In order to scale the sample size sanely, that is not have either too large a number for small tables, or a number for big tables that’s over the top, we’ll want some kind of logarithmic scale. For instance, log2(16 thousand) = 14, and log2(1 billion) = 30. That’s small enough to be workable. The new code as I suggested:
n_sample_pages = max(min(srv_stats_sample_pages, index->stat_index_size), log2(index->stat_index_size) * srv_stats_sample_pages);
This is a shorter construct (using min/max instead of ifs) of what was already there, combined with the logarithmic sample basis. For very small tables, either the innodb_stats_sample_pages number if used or the actual number of pages, whichever is smaller – for bigger tables, the log2 of the #indexpages is used, multiplied by the dynamic system variable innodb_stats_sample_pages. So we can still scale and thus influence the system in case we want more samples. Simple, but it seems effective – and it any case we get decent results in many more cases than before, so it’s a worthwhile improvement. Obviously, since it’s a statistical sample, it could still be wrong for an individual case.

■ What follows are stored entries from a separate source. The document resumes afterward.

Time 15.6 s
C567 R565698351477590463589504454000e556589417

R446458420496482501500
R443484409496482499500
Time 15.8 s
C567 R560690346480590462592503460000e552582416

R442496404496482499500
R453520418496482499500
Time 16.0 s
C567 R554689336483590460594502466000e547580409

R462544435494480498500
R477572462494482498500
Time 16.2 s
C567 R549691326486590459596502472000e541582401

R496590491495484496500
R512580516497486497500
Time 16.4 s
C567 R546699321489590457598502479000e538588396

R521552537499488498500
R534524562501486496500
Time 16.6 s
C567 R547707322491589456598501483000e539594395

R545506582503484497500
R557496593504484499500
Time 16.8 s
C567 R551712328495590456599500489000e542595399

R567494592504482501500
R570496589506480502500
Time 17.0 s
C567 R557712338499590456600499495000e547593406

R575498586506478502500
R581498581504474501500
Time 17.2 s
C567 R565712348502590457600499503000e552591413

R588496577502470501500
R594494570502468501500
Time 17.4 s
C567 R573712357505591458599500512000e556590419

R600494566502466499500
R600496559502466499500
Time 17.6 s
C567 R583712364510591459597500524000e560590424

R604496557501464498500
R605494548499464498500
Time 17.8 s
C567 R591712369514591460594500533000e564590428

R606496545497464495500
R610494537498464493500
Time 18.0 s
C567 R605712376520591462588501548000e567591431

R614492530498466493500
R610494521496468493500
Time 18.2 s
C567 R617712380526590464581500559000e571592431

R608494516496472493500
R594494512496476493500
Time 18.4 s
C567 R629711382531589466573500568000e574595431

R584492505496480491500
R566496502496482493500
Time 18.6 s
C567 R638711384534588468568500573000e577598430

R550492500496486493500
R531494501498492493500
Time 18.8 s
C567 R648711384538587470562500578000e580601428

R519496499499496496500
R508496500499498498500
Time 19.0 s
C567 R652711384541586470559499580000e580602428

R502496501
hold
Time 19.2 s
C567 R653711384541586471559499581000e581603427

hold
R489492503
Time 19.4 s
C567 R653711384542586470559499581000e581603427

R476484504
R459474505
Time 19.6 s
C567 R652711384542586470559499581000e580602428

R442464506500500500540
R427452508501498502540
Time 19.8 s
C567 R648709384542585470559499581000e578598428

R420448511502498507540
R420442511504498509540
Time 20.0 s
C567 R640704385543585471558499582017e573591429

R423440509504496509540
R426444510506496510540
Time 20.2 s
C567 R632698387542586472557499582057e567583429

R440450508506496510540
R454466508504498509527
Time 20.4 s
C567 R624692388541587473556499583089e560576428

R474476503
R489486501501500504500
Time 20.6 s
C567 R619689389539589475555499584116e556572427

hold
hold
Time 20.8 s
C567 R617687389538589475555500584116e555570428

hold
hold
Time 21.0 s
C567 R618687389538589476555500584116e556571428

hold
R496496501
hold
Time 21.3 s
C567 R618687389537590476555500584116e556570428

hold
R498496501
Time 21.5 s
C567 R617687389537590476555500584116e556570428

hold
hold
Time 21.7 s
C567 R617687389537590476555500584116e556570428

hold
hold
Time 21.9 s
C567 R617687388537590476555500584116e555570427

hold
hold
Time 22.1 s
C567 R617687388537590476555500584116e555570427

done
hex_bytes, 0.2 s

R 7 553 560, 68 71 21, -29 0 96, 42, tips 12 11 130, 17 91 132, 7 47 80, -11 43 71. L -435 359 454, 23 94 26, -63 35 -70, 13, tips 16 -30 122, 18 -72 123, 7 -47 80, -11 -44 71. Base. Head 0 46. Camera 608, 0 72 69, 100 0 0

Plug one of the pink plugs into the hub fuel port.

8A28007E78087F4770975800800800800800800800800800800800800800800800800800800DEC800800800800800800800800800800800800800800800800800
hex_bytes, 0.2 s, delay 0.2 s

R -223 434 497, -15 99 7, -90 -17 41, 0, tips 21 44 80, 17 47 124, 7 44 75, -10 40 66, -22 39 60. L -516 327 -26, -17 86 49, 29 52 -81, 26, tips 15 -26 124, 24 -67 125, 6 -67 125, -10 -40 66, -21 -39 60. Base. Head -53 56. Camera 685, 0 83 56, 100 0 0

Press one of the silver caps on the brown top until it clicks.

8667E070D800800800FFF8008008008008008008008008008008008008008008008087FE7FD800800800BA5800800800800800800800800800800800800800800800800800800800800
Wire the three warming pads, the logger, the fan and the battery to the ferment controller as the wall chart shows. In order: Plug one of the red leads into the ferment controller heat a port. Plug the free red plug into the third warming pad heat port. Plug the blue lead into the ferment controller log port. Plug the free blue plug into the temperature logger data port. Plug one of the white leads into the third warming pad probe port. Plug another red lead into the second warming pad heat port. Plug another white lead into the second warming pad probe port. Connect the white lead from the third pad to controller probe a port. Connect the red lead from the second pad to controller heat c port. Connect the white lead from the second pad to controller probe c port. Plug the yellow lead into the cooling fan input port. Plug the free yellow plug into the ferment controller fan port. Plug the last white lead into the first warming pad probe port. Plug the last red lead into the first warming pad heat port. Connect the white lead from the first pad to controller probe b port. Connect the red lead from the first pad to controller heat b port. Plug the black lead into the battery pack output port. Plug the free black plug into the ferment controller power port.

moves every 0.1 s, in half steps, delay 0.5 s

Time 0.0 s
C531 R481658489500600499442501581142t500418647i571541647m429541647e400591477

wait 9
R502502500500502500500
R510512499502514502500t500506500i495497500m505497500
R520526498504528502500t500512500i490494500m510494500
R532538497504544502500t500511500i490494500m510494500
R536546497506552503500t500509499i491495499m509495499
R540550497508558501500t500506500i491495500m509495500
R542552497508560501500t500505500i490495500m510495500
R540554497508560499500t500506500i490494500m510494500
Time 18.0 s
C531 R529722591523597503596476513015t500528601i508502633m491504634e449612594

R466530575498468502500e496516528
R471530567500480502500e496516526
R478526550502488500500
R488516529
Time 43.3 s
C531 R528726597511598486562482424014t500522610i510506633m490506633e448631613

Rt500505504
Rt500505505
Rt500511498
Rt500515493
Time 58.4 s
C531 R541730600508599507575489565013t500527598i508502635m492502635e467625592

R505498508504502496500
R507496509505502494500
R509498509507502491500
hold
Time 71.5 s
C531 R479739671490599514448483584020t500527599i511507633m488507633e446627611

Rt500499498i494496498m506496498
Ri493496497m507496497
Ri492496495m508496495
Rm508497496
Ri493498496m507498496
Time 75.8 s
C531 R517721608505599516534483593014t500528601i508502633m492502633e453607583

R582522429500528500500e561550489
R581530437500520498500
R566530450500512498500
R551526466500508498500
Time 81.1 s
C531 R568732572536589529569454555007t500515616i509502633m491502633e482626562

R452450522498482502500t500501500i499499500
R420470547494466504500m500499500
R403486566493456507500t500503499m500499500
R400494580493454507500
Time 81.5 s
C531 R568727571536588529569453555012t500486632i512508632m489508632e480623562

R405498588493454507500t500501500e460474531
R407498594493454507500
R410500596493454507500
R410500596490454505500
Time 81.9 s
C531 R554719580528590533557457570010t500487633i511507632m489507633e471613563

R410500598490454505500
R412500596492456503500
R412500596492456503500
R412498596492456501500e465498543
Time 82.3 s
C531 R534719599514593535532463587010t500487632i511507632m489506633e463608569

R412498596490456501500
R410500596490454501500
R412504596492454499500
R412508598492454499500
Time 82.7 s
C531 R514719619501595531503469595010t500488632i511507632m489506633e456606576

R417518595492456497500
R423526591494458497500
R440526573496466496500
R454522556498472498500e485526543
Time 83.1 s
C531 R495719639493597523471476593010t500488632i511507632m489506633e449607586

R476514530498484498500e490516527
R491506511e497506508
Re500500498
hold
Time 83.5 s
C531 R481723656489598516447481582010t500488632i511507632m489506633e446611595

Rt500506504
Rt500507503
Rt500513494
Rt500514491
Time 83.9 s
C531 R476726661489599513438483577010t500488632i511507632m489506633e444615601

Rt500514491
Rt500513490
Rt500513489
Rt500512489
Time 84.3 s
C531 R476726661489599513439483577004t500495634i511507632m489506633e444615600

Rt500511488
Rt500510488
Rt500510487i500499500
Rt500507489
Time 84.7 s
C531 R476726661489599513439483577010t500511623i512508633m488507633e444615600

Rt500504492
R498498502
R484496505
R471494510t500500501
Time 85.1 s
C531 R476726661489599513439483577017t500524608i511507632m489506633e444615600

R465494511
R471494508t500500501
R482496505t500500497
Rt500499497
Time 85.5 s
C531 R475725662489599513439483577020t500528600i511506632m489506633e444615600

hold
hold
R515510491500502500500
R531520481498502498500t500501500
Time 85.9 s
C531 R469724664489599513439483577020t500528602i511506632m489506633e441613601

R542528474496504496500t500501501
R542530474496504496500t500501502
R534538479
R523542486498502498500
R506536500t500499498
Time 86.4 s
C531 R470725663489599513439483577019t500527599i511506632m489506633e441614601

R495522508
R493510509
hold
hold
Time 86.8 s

Jan reckons that just like MyISAM, InnoDB should do a table scan and work things out properly – I agree, this makes sense now that we have persistent stats. So the above is a good fix for 5.5 and 10.0, and the more significant change to comprehensive stats can be in a near future major release. So then we have done away with the sampling altogether, instead basing the info on the full dataset. Excellent.
Another issue that needed to be dealt with is when InnoDB recalculates the statistics. You don’t want to do it on every change, but regularly if there has been some change is good as it might affect which indexes should be chosen for optimal query execution. The hardcoded rule was 1/16th of the table or 2 billion rows, whichever comes first. Again that’s unfortunate, because for a bigger table 1/16th still amounts to a very significant number. I’d tend towards setting the upper bound to say 100,000. Jan put in a new dynamic system variable for this, stat_modified_counter. It essentially replaces the old static value of 2 billion, providing us with a configurable upper bound. That should do nicely!
Once again horay for open source, but in particular responsive and open development. If someone reports a bug and there is no interaction between developer and the outside world until something is released, the discussion and iterative improvement process to come to a good solution cannot occur. The original code definitely worked as designed, but it was no longer suitable in the context of today’s usage/needs. The user-dev interaction allowed for a much better conclusion.